Method parameters are mutable in Ruby. If you modify the value of the parameter inside a method, the original value changes. This can lead to all sorts of unexpected side-effects. There are some exceptions to this, but it is best to take no chances and treat it as a rule.

This can be a bit frightening at first, but Ruby has a convention of adding a bang (!) to the end of a method name when side-effects are expected. Many of the core methods follow this convention. For instance consider the difference between map and map!:
a = [1, 2, 3]

# Double every value in the array
>> a.map{|x| x * 2}
=> [2, 4, 6]

# The original value has not changed
>> a
=> [1, 2, 3]

# Double every value in the array with a bang method
>> a.map!{|x| x * 2}
=> [2, 4, 6]

# The original value is changed
>> a
=> [2, 4, 6]
The problem requested a solution with a method signature of average_time_of_day(times), where the times parameter was list of strings (e.g. %w{6:41am 6:51am 7:01am}). Since the method does not end with a bang, it should not modify the input (e.g. by calling a bang method like map!). A third of the submissions modified the times array inside that method—or worse, in other methods that were called by average_time_of_day.

Since average_time_of_day was the entirety of the challenge, modifying the input was not a huge problem. Still, not a good habit to start.

Enumerable

Since the challenge involved averaging times, most solutions involved summing up these times. A typical solution looked something like this:
sum = 0
i = 0
while i < times.length
time = times[i]
# parse / manipulate the time
sum = sum + time
i = i + 1
end
It is nice that Ruby provides syntax like for and while, making the transition from other languages so easy. There is a cleaner way to accomplish this in Ruby:
sum = 0
times.each do |time|
# parse / manipulate the time
parsed_time = #....
sum = sum + parsed_time
end
Eschewing while in favor of an each block eliminates the need for the tracking variable, i. With the assignment and computation of the tracking variable eliminated, there is less to distract from the actual intent of the code. Less code makes intent clearer.
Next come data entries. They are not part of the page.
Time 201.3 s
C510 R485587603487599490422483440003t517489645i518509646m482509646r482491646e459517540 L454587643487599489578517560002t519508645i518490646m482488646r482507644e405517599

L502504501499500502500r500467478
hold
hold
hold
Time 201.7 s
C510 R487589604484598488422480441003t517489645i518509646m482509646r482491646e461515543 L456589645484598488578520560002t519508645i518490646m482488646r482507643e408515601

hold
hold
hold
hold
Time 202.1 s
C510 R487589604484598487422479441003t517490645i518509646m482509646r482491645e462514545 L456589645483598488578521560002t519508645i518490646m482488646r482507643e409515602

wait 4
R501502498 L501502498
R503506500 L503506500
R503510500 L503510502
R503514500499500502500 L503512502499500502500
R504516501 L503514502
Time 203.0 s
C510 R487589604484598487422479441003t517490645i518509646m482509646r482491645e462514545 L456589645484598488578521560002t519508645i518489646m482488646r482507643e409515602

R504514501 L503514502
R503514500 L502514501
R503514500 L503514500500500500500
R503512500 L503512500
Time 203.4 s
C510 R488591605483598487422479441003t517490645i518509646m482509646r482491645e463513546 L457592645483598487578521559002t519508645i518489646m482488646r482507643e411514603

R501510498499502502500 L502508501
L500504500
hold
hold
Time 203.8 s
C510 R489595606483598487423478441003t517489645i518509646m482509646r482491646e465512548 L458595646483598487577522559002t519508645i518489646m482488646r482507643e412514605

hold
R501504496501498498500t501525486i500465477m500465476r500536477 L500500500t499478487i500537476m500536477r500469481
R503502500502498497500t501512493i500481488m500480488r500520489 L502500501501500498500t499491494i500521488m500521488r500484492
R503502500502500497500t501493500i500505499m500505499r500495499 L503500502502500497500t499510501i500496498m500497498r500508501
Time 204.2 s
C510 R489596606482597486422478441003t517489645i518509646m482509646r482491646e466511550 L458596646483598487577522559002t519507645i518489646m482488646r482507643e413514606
The only thing still getting in the way of intent is the accumulator variable, sum. It is being initialized outside of the each block and manipulated inside the block. If you think of a block like a function, then this is akin to modifying a global variable inside a function.

Ruby has an inject method (also known as reduce and fold in Ruby 1.8.7+) to handle this:
sum = times.inject(0) do |accumulator, time|
# Manipulate the time somehow
accumulator + time
end
An inject starts with a seed value for an accumulator (sometimes called a memo). As inject iterates over each value, the last value in the block is used to seed the accumulator the next iteration. The end result of the iteration is the accumulation of each of these values. In the case of the code snippet above, it is the summation of the times.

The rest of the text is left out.